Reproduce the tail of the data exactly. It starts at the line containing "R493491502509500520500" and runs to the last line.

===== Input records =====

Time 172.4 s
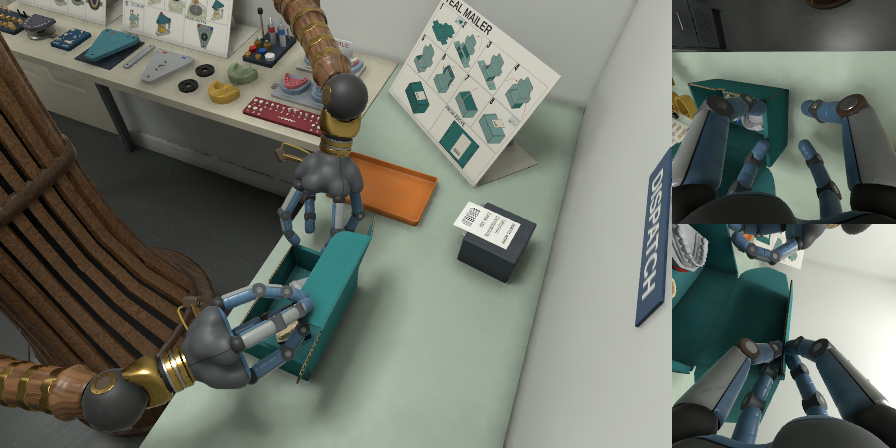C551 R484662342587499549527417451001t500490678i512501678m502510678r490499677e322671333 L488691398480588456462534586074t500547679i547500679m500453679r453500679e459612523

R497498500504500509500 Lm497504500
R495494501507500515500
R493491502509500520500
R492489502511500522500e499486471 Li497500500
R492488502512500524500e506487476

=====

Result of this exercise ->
R493491502509500520500
R492489502511500522500e499486471 Li497500500
R492488502512500524500e506487476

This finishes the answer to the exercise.